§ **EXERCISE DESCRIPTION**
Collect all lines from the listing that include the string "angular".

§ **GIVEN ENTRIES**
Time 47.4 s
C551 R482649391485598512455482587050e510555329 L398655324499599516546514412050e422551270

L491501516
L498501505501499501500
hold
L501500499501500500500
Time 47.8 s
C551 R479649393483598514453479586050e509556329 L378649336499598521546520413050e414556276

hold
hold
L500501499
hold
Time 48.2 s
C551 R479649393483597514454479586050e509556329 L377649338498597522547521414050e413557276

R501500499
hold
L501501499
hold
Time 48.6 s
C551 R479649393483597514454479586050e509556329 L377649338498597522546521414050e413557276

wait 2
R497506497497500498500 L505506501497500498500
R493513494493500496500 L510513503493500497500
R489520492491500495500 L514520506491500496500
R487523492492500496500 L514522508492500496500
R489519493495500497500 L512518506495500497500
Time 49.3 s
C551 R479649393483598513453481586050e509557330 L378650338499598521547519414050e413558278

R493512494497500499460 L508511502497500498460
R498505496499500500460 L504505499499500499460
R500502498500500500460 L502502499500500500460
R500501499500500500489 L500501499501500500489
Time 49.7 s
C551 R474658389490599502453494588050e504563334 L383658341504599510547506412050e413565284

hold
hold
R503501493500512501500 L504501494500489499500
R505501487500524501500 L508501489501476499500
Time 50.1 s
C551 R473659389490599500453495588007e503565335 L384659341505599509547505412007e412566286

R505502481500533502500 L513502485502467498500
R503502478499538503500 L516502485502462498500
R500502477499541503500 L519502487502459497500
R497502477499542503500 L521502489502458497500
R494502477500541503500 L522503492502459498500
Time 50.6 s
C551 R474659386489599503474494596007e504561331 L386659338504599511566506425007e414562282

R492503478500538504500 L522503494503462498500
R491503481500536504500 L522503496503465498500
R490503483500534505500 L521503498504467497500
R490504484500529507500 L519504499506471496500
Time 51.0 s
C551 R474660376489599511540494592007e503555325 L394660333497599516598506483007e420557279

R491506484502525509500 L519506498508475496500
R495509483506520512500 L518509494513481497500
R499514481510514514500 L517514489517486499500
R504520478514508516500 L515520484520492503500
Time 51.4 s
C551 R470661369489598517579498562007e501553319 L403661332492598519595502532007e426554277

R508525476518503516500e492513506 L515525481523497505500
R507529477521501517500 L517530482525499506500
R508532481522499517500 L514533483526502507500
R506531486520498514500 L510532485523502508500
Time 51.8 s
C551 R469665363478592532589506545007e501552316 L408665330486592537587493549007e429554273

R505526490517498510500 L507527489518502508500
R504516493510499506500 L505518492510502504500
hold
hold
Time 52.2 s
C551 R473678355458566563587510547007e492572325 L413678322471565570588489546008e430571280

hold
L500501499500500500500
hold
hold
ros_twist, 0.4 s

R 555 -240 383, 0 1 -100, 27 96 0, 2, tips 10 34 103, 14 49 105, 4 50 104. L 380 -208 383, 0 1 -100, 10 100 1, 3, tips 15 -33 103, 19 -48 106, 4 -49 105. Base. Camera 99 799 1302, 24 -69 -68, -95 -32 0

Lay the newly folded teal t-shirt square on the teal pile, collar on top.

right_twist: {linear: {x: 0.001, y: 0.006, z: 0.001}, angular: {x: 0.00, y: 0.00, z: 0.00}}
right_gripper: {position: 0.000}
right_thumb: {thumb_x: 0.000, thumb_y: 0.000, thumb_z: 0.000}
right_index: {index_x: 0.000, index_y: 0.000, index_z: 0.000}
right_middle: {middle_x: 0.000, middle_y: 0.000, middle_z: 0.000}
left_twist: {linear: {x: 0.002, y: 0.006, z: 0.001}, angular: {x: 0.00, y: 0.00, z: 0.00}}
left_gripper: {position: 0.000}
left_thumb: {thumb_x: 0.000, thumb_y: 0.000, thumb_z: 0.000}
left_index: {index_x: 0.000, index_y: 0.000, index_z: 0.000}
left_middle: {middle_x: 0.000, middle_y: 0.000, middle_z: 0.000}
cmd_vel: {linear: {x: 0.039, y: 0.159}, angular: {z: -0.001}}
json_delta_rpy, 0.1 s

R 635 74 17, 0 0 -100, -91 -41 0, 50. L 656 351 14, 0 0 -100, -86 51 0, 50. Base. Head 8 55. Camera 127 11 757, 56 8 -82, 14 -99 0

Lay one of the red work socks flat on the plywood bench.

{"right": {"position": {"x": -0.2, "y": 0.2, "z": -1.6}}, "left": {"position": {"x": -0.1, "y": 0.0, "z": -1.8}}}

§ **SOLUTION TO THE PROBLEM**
right_twist: {linear: {x: 0.001, y: 0.006, z: 0.001}, angular: {x: 0.00, y: 0.00, z: 0.00}}
left_twist: {linear: {x: 0.002, y: 0.006, z: 0.001}, angular: {x: 0.00, y: 0.00, z: 0.00}}
cmd_vel: {linear: {x: 0.039, y: 0.159}, angular: {z: -0.001}}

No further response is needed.